Is it possible to copy the desired values from one buffer to another with Thrust?
推荐答案
我们可以结合的想法跨度范围与您的 permutation iterator 方法来实现你想要的,我想。
We can combine the idea of strided ranges with your permutation iterator approach to achieve what you want, I think.
基本思想是使用您的排列迭代器方法来选择要复制的项目的组,我们将使用一组3个stride range迭代器组合成一个zip迭代器。我们需要一个zip迭代器的输入,和一个zip迭代器的输出。这是一个完全工作的例子,使用 uint3
作为 glm :: vec3
的代理:
The basic idea is to use your permutation iterator method to select the "groups" of items to copy, and we will select the 3 items in each group using a set of 3 strided range iterators combined into a zip iterator. We need a zip iterator for the input, and a zip iterator for the output. Here is a fully worked example, using uint3
as a proxy for glm::vec3
:
$ cat t484.cu
#include <vector_types.h>
#include <thrust/device_vector.h>
#include <thrust/host_vector.h>
#include <iostream>
#include <thrust/copy.h>
#include <thrust/iterator/permutation_iterator.h>
#include <thrust/iterator/counting_iterator.h>
#include <thrust/iterator/transform_iterator.h>
#include <thrust/functional.h>
#define DSIZE 18
template <typename Iterator>
class strided_range
{
public:
typedef typename thrust::iterator_difference<Iterator>::type difference_type;
struct stride_functor : public thrust::unary_function<difference_type,difference_type>
{
difference_type stride;
stride_functor(difference_type stride)
: stride(stride) {}
__host__ __device__
difference_type operator()(const difference_type& i) const
{
return stride * i;
}
};
typedef typename thrust::counting_iterator<difference_type> CountingIterator;
typedef typename thrust::transform_iterator<stride_functor, CountingIterator> TransformIterator;
typedef typename thrust::permutation_iterator<Iterator,TransformIterator> PermutationIterator;
// type of the strided_range iterator
typedef PermutationIterator iterator;
// construct strided_range for the range [first,last)
strided_range(Iterator first, Iterator last, difference_type stride)

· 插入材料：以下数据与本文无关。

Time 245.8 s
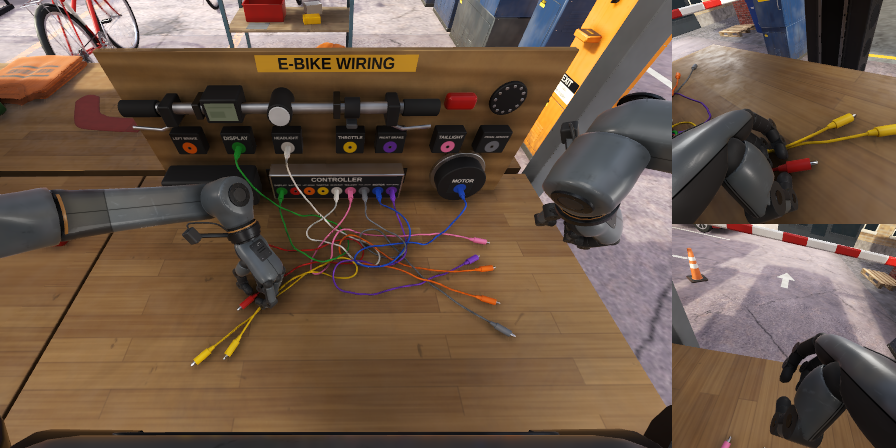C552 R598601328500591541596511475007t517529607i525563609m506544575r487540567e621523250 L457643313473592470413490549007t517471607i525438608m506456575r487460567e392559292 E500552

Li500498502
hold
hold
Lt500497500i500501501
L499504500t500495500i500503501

: first(first), last(last), stride(stride) {}
iterator begin(void) const
{
return PermutationIterator(first, TransformIterator(CountingIterator(0), stride_functor(stride)));
}
iterator end(void) const
{
return begin() + ((last - first) + (stride - 1)) / stride;
}
protected:
Iterator first;
Iterator last;
difference_type stride;
};
typedef thrust::device_vector<uint3>::iterator Iter;
int main(){
// set up test data
int idcs[] = {0, 2, 5};
unsigned num_idcs = sizeof(idcs)/sizeof(int);
thrust::host_vector<uint3> h_vals(DSIZE);
for (int i = 0; i < DSIZE; i ++) {
h_vals[i].x = i;
h_vals[i].y = 100+i;
h_vals[i].z = 1000+i;}
thrust::device_vector<uint3> d_target(num_idcs*3);
thrust::host_vector<int> h_idcs(idcs, idcs + num_idcs);
thrust::device_vector<int> d_idcs = h_idcs;
thrust::device_vector<uint3> d_vals = h_vals;
// set up strided ranges for input, output
strided_range<Iter> item_1(d_vals.begin() , d_vals.end(), 3);
strided_range<Iter> item_2(d_vals.begin()+1, d_vals.end(), 3);
strided_range<Iter> item_3(d_vals.begin()+2, d_vals.end(), 3);
// set up strided ranges for output
strided_range<Iter> out_1(d_target.begin() , d_target.end(), 3);
strided_range<Iter> out_2(d_target.begin()+1, d_target.end(), 3);
strided_range<Iter> out_3(d_target.begin()+2, d_target.end(), 3);
// copy from input to output
thrust::copy(thrust::make_permutation_iterator(thrust::make_zip_iterator(thrust::make_tuple(item_1.begin(), item_2.begin(), item_3.begin())), d_idcs.begin()), thrust::make_permutation_iterator(thrust::make_zip_iterator(thrust::make_tuple(item_1.begin(), item_2.begin(), item_3.begin())), d_idcs.end()), thrust::make_zip_iterator(thrust::make_tuple(out_1.begin(), out_2.begin(), out_3.begin())));
// print out results
thrust::host_vector<uint3> h_target = d_target;
for (int i = 0; i < h_target.size(); i++)
std::cout << "index: " << i << " x: " << h_target[i].x << " y: " << h_target[i].y << " z: " << h_target[i].z << std::endl;
return 0;
}
$ nvcc -arch=sm_20 -o t484 t484.cu
$ ./t484
index: 0 x: 0 y: 100 z: 1000
index: 1 x: 1 y: 101 z: 1001
index: 2 x: 2 y: 102 z: 1002
index: 3 x: 6 y: 106 z: 1006
index: 4 x: 7 y: 107 z: 1007
index: 5 x: 8 y: 108 z: 1008
index: 6 x: 15 y: 115 z: 1015
index: 7 x: 16 y: 116 z: 1016
index: 8 x: 17 y: 117 z: 1017
$
这篇关于使用CUDA Thrust permutation iterator复制数组的特定元素的文章就介绍到这了,希望我们推荐的答案对大家有所帮助,也希望大家多多支持IT屋!